Finally I got it up to 99.84% coverage. This last standout was VERY annoying, specifically looking at the code coverage everything was green – no red or yellow sections. Hrrrmm. Ok it was a simple function that has this 1 block of unexecuted code – a switch statement taking a enum in as a parameter.  So lets have a look have a look (note I’ve stripped a lot of the content and comments out for readability:

   public enum PasswordStrengthIndex
   {
      None = 0,
      Weak = 1,
      Medium = 2,
      Strong = 3,
      MostStrong = 4,
   }

      public void ResetToDefinedPolicyStrength(PasswordStrengthIndex strength)
      {
         switch (strength)
         {
            case PasswordStrengthIndex.None:
               MinimumPasswordLength = 0;
               break;
            case PasswordStrengthIndex.Weak:
               MinimumPasswordLength = 4;
               break;
            case PasswordStrengthIndex.Medium:
               MinimumPasswordLength = 6;
               break;
            case PasswordStrengthIndex.Strong:
               MinimumPasswordLength = 8;
               break;
            case PasswordStrengthIndex.MostStrong:
               MinimumPasswordLength = 12;
               break;
         }
         return;
      }

The test case iterated through the enums and verified the output matched the expectations. Still I had this annoying block that was unexecuted. The next step was the Jimmy Neutron “Think Think Think”, a-ha! No default handler – so add one. Hmmm I cant add one that actually can be exercised as I’ve already used all my values in my enum. Well adding a default handler to anyone of those case statements still didnt resolve the issue. Now it was getting personal! I was dangerously close to calling in technical gurus and venting my disgust! So before making the calls time to search Google for “Code Coverage Switch” – and boy Google never ceases to amaze me.
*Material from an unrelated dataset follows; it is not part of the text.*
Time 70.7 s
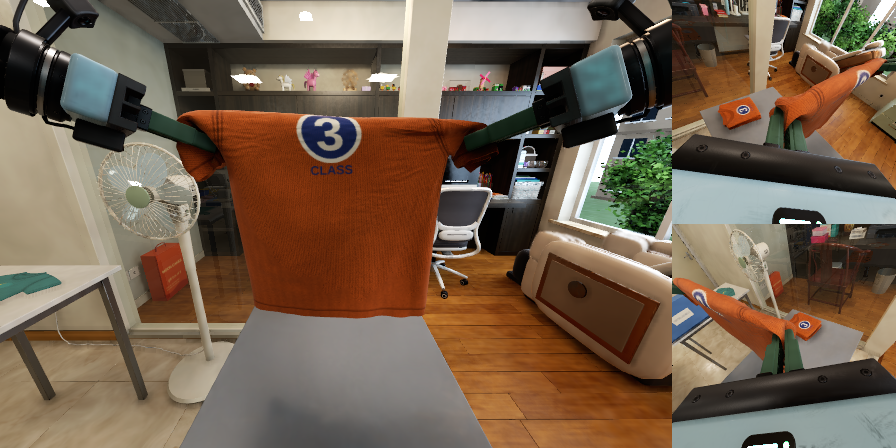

Firstly it confirmed my suspicion that is was indeed the switch statement, second was a link that explained it in detail. Basically the default handler was not getting called – and there were a number of ‘breaking’ workarounds (change the enum to have another element to be used in the default case) in the Google answers, but one one that I ‘liked’ the most was to force the cast (which I would link out to the original author out of respect but I cant find it now :-( ).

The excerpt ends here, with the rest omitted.